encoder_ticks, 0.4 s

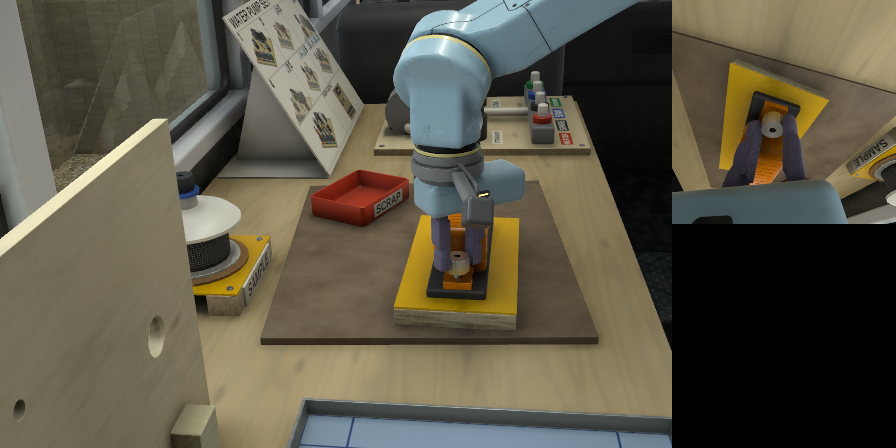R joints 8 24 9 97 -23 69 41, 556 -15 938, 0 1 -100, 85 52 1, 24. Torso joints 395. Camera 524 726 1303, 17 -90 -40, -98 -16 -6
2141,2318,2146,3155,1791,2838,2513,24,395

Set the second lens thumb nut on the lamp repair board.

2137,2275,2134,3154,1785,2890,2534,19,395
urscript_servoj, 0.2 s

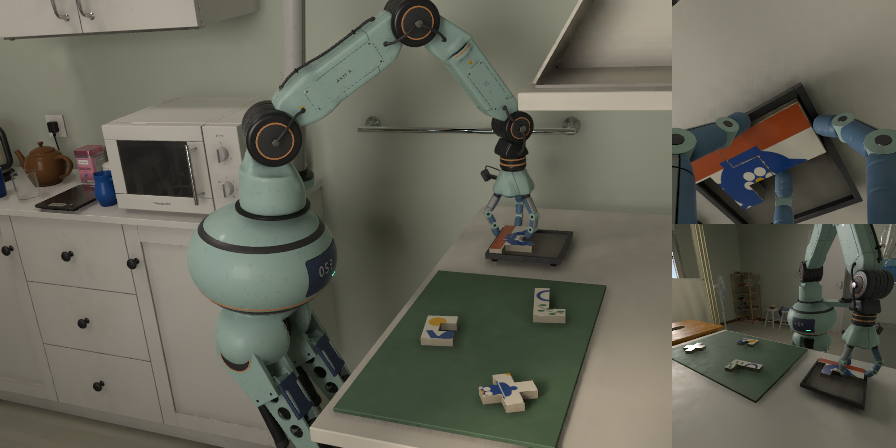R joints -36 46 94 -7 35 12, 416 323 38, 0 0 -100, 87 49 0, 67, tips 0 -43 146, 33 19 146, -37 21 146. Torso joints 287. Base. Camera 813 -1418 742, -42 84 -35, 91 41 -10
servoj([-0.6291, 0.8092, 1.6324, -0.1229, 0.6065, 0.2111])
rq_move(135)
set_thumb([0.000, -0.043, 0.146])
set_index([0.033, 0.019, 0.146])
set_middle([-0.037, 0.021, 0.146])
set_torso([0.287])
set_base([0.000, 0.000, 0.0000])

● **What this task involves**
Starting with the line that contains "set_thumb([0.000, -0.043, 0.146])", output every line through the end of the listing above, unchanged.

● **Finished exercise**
set_thumb([0.000, -0.043, 0.146])
set_index([0.033, 0.019, 0.146])
set_middle([-0.037, 0.021, 0.146])
set_torso([0.287])
set_base([0.000, 0.000, 0.0000])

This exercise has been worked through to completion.